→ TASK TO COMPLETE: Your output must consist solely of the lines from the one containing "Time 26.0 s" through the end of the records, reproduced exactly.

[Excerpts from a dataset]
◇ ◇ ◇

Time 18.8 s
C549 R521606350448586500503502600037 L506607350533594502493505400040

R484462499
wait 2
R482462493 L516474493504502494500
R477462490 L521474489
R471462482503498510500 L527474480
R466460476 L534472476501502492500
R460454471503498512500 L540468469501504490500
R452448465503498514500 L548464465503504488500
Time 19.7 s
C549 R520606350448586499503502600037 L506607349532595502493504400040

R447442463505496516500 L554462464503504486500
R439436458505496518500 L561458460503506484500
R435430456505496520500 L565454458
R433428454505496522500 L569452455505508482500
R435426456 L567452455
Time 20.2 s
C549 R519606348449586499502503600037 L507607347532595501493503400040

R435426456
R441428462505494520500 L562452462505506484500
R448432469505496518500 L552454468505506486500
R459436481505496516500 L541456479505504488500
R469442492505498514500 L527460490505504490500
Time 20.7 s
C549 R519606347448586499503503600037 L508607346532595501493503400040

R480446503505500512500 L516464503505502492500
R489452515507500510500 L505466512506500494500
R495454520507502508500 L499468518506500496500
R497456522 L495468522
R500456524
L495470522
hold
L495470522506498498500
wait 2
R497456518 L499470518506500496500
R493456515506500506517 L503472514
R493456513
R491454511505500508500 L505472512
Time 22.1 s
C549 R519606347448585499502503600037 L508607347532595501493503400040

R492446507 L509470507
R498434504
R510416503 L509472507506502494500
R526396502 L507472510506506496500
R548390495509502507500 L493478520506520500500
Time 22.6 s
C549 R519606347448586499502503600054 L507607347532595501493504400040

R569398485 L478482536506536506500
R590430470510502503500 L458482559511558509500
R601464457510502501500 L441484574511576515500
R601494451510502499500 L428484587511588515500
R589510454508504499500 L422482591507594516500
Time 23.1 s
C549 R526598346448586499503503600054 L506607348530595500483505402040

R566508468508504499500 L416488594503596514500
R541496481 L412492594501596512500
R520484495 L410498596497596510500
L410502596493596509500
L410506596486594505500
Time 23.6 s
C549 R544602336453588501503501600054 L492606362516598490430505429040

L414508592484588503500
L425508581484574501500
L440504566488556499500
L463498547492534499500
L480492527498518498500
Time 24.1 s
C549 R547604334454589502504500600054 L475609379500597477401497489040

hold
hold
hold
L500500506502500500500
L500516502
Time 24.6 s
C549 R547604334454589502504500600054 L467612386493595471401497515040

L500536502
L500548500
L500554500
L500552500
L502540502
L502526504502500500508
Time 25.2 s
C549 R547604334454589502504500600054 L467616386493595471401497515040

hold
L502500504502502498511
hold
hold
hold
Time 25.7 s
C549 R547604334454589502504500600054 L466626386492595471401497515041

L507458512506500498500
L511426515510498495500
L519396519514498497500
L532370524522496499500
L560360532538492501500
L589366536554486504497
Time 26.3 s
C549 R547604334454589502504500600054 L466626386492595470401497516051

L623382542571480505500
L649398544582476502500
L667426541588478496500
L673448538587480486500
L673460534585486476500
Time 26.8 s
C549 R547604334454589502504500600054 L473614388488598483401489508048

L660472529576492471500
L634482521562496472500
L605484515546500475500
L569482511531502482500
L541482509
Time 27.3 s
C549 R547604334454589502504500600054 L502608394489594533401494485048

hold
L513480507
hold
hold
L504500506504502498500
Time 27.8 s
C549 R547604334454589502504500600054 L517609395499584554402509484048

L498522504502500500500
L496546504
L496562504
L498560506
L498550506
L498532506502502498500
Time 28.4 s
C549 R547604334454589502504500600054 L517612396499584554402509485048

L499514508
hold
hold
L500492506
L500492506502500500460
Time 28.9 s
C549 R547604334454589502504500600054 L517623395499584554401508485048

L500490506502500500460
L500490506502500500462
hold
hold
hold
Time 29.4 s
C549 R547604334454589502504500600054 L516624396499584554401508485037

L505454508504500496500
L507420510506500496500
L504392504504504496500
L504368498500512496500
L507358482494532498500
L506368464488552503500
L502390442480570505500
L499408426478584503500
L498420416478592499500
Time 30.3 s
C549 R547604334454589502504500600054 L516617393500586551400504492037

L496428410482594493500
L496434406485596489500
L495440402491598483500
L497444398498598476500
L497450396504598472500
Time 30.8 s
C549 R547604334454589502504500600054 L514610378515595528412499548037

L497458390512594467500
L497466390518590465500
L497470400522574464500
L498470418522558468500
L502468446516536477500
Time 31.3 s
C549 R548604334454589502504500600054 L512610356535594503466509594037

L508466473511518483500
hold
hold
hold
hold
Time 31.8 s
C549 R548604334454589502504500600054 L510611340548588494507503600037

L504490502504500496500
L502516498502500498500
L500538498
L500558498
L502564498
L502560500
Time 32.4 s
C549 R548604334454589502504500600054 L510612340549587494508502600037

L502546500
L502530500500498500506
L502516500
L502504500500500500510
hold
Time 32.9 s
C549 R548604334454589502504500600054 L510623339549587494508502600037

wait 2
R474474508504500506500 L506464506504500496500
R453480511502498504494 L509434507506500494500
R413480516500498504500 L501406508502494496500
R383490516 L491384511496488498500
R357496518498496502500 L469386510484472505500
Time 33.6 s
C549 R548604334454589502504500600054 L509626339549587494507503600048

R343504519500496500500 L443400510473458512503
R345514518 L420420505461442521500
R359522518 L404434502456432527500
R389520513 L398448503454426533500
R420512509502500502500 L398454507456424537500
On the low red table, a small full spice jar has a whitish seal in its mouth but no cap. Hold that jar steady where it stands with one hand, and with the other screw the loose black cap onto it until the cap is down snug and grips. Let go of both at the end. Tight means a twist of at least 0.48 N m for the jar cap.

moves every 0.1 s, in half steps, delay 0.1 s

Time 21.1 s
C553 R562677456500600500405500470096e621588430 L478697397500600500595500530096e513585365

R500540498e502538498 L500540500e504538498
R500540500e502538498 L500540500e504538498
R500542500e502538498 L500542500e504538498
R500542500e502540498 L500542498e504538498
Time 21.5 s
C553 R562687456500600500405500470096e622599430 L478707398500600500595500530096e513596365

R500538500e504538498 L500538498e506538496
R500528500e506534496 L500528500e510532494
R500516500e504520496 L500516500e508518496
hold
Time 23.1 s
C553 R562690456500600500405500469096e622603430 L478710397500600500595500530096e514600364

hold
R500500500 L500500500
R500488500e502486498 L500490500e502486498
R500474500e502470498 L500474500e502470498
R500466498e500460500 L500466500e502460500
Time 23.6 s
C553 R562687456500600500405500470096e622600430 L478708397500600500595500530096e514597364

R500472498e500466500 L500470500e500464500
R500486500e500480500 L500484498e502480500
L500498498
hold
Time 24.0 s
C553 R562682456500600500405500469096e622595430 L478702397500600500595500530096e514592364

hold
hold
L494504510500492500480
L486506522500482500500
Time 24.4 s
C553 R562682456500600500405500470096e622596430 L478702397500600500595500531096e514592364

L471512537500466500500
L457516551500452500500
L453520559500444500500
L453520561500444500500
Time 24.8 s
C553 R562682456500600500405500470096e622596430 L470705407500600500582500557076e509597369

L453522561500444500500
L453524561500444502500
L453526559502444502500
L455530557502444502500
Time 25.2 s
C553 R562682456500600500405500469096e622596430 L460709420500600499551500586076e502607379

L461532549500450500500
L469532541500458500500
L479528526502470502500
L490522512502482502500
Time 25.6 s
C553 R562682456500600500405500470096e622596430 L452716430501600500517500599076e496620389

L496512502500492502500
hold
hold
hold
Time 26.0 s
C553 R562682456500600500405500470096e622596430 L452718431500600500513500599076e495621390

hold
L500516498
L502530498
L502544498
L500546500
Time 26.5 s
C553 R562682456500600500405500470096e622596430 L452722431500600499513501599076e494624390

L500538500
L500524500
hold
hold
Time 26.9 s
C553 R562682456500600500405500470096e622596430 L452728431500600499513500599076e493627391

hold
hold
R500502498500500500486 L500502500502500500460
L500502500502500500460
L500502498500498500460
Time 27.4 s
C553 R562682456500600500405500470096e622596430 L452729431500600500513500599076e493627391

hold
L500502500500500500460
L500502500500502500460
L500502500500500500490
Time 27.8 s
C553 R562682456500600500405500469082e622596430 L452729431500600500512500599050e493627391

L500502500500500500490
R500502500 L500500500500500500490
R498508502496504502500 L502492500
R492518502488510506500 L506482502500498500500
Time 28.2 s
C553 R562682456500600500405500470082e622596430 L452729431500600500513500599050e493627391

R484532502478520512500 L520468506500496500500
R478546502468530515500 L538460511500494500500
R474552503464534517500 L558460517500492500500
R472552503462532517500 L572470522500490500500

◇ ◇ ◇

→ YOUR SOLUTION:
Time 26.0 s
C553 R562682456500600500405500470096e622596430 L452718431500600500513500599076e495621390

hold
L500516498
L502530498
L502544498
L500546500
Time 26.5 s
C553 R562682456500600500405500470096e622596430 L452722431500600499513501599076e494624390

L500538500
L500524500
hold
hold
Time 26.9 s
C553 R562682456500600500405500470096e622596430 L452728431500600499513500599076e493627391

hold
hold
R500502498500500500486 L500502500502500500460
L500502500502500500460
L500502498500498500460
Time 27.4 s
C553 R562682456500600500405500470096e622596430 L452729431500600500513500599076e493627391

hold
L500502500500500500460
L500502500500502500460
L500502500500500500490
Time 27.8 s
C553 R562682456500600500405500469082e622596430 L452729431500600500512500599050e493627391

L500502500500500500490
R500502500 L500500500500500500490
R498508502496504502500 L502492500
R492518502488510506500 L506482502500498500500
Time 28.2 s
C553 R562682456500600500405500470082e622596430 L452729431500600500513500599050e493627391

R484532502478520512500 L520468506500496500500
R478546502468530515500 L538460511500494500500
R474552503464534517500 L558460517500492500500
R472552503462532517500 L572470522500490500500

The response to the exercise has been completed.